Creepage is the leakage of electrical current across the surface of an insulator. 

There are two main things that make a creepage issue more likely: 

  1. High voltage difference between two objects. 
  2. Pollution/contaminants. 

The creepage check has to know the voltage differences between objects on the PCB. For DC, you can set the voltage on each object and the voltage difference is based on the difference between those two values. 

creepage check

With AC signals, you have to consider relative phase. 

Contaminants and pollution affect current leakage across surfaces and so expected environment is an important consideration. A damp surface is more prone to leakage than a dry one. Maybe the PCB is close to machinery and prone to vapor or oil misting. 

Creepage is an important consideration in high-voltage PCB design guidelines—often applied to much higher voltage differences than the example illustrated here. Hundreds or thousands of volts. In such PCBs, although many more subtle PCB features come into play, a solid 3D creepage check is a good baseline. 

Setting up useful and meaningful creepage checks 

Clearance and creepage standards like IPC2221AUL609050-1UL-61010-1 and the more recent IEC 62368-1 (superseding 60950-1 and 60065)are graded according to defined pollution levels and cover many topics related to PCB design safety 

You can apply standards by defining them as Voltage Difference Clearance Tables. 

3d creepage standards

You can enter rules that represent published standards as Voltage Difference Clearance Tables as well as defining your own for in-company standards. 

You can include layer-dependent rules and AC phase groups. You can share voltage difference clearance rules with other engineers, independent of other design rules. 

voltage differance

Voltage Difference Clearance Table Stacks can include layer-dependent rules. 

You can set creepage rules in your master library or local design rules.  You can apply them in a hierarchy.

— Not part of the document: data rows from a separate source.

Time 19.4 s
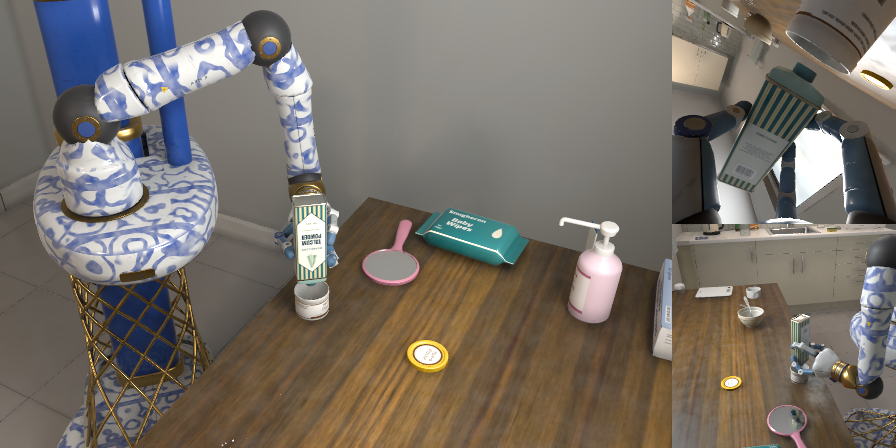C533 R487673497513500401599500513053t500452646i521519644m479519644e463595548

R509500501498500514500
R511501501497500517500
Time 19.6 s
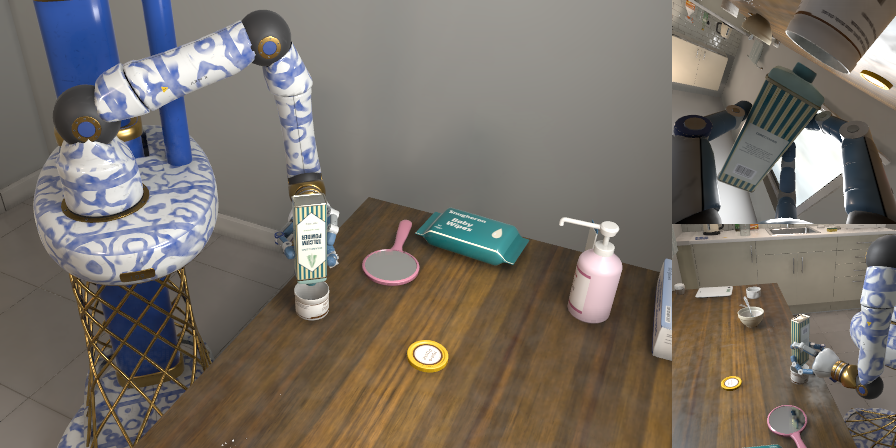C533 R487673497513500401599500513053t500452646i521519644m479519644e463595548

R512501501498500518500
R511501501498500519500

Constraint levels include whole board, differential pair class, differential pair, E-net class, E-net, net class, (logical) net and rule area. 

creepage rules

You can apply creepage rules where you need them and not elsewhere, with the choice of applying the strictest rule or the one in the highest-priority position in the hierarchy. 

Use results to dynamically optimize electrical safety and layout density 

Once you have set of creepage rules, you can check objects for creepage. Checking for creepage in 3D gives you two major advantages: 

  1. You can check effectiveness of 3D elements like slots to break or lengthen creepage paths, meaning you can pack components more densely. 
  2. You can check for unexpected Z-axis creepage paths through the PCB created by holes and slots. 

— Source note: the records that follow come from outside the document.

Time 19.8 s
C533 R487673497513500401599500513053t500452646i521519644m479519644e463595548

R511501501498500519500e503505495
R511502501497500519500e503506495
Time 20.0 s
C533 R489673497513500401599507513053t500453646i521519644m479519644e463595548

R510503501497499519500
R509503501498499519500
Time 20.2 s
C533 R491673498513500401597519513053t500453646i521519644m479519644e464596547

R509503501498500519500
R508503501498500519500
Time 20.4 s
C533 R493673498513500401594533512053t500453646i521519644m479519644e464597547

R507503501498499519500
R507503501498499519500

When you check creepage, you can choose a Modelling Accuracy level. Higher modelling accuracy provides more detailed analysis and takes longer. Creepage checks are made from selected objects. A typical selection would be a high-voltage bias or power signal. Search Distance is the maximum distance from those selected objects to be considered by the creepage check. The check reports creepage distances that are OK according to the rules you set as well as those that are in error. A larger Search Distance increases the time taken to generate the report. You might set Search Distance to twice or three times the minimum allowed clearance.

first creepage check

The circular shape is a 90V avalanche diode bias signal for a LIDAR system. This has to be kept clear of the nearby -5V supply, but space is tight. The length of the 3D creepage path has been increased by adding a slot, instead of increasing clearance in the horizontal plane. On the first attempt, the slot is not quite in the right position, so the creepage check fails. A red line is displayed on the PCB Editor canvas, showing the creepage path. 

creepage fixed

After moving the slot, the creepage path is long enough to pass the check, but a white line still displays the path to allow further optimization.